Но проходит год, и царство вооружается. Все, кто не признавал войны, — ибо суть её не исчерпать скудным человеческим словом, — проникаются общим для всех духом, который никак не выразишь, и идут на войну, что не имеет ни малейшего смысла для каждого по отдельности. Дерево растёт и ничего не знает о себе. Постичь его может лишь поднявшийся на вершину пророк. Нарождающееся, отмирающее всегда больше, чем люди, оно проходит сквозь них, но они не в силах уловить его словом. Чувство безнадёжности — вот знак наступивших перемен; царство при смерти, ты узнал об этом, потому что жители его изверились в нём. Но ты будешь не прав, если призовёшь неверов к ответу, обвиняя их в близкой смерти царства. Неверие — свидетельство неблагополучия. Но как узнать, что причина, а что следствие? О том, что морали больше нет, ты узнаешь, увидев министров-взяточников. Можно отрубить министрам головы, но они — только свидетельство общего разложения. Закопать покойника не значит бороться против смерти.

Но покойников нужно закапывать, и я их закапываю. Министры развращаются, я уничтожаю их. Хотя хочу сохранить им достоинство и запрещаю обсуждать их дела публично. Мне претят слепцы, укоряющие друг друга за слепоту. Я не вправе терять своё время на их пререкания. Мои солдаты дали стрекача, генерал обвинил их в трусости, они стали винить во всём генерала. И сообща, генерал и солдаты, стали ругать вооружение. Армия винит поставщиков. Поставщики ругают армию. И те и другие вместе честят систему. Я объясняю им: сухие ветки нужно обрубить, потому что они свидетельствуют о смерти, но считать их причиной смерти дерева — глупо. Дерево при смерти, поэтому ветки сохнут. Сухая ветка — знак близкой смерти.

Видя безнравственность, я караю её, но не провинившиеся занимают меня — другое. Плохи не люди, плохо то, что в людях сгнил человек. Меня заботит занемогший ангел...
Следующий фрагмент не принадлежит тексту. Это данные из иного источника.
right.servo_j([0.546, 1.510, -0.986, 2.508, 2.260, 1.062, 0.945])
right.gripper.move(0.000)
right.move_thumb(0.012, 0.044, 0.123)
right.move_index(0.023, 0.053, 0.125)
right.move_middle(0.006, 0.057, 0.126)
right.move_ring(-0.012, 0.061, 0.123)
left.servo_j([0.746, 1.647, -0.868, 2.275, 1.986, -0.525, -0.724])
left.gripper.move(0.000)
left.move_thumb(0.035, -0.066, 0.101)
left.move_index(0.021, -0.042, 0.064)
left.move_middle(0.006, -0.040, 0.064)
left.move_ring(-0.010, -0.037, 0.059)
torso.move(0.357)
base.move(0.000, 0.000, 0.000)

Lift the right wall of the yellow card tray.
Я знаю, объяснения не лечат, — излечивает поэзия. Кого спасли объяснения врача? Врач определил: «Причина смерти в...» Да, действительно, причина ясна: человек умер из-за больных почек. Но почки ещё не вся жизнь. Мы так логично всё выстроили, так аккуратно собрали керосиновую лампу, заправили её, но света нет: не поднесли огня.

Любишь потому, что любишь. Нет доводов, на основании которых вспыхивает любовь. Средство одно — творчество; если сердца забьются в унисон, значит, люди вместе, ты помог им объединиться. И мало-помалу музыка, завладевшая их душой, станет мотивом их деятельности.

Спустя какое-то время музыка обрастёт доводами, причинами, станет силой, потом догмой. Вокруг твоей статуи соберутся логики и перечислят все основания, по которым твоя статуя прекрасна. И не ошибутся. Она прекрасна. Но не логика открыла им это.